- Operation Jove: Part of Portuguese Colonial War and Guinea-Bissau War of Independence
| Date | 16–19 November 1969 |
| Location | Guidaje, Portuguese Guinea |
| Result | Portuguese victory |

Belligerents
- Portugal: PAIGC Cuba

Commanders and leaders
- Fausto Mendes João de Bessa: Unknown Cap. Pedro Rodriguez Peralta (POW)

Units involved
- Forças Armadas Portuguese Army; Portuguese Air Force;: Unknown

Strength
- 105 soldiers: Unknown

Casualties and losses
- None: 1 guerrilla killed 1 Cuban wounded/captured

= Operation Jove =

Operation Jove (Operação Jove) was a military operation launched by the Portuguese Army, it lasted from 16 to 19 November in 1969. The operation occurred in Guinea-Bissau, which was then known as Portuguese Guinea, and was a Portuguese victory. The operation was part of the Guinea-Bissau War of Independence and the Portuguese Colonial War.

==The operation==
The "Guileje Corridor" constituted the main line of infiltration of the PAIGC in Guinea. In reality, it was an open track of the forest that came from Kandianfara, in the Republic of Guinea-Conakry, and penetrated the territory through the Quitafine region in the South. In November 1969, Portuguese listening services captured the information of the passage of an important column with war material, in which Nino Vieira, at the same time the mythical commander of the Southern Front, was displaced, and the Commander-in-Chief of the Portuguese forces in Guinea assigned to the Battalion of Parachute Hunters n.12, the mission to intercept the guerrillas.

Two parachute companies were transported by plane from Bissau to Aldeia Formosa in the South on 16 November, and from there the men were placed on the ground by helicopter. The ambush was set up on 17 November, with seventy men on a backstop, thirty-five in support, and another thirty-five on the "Corridor of Guileje".

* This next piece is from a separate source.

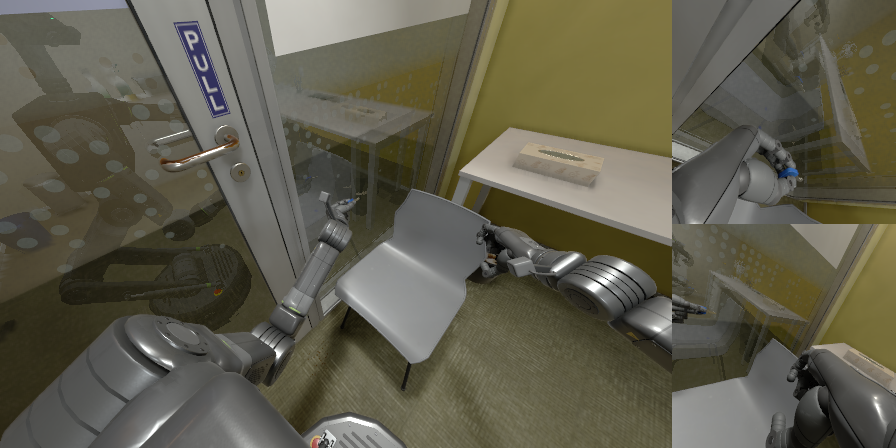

On 18 November, after a difficult march through the woods and shortly after other troops from this group had installed the device, voices were heard and two armed men, white and black, appeared in the bite. The paratrooper aiming the machine gun opened fire, killing the black guerrilla and wounding the white, the latter managed to flee into the forest, trying to hide the blood trail, but after difficult chase, the paratroopers found the wounded man completely exhausted by the lost blood. He was given first aid and in a brief interrogation he identified himself as Pedro Rodriguez Peralta a 32 year-old captain in the Cuban Army, who'd born in Santiago de Cuba. He was evacuated by helicopter to Bissau and from there to Lisbon. He was released after the revolution on 25 April 1974.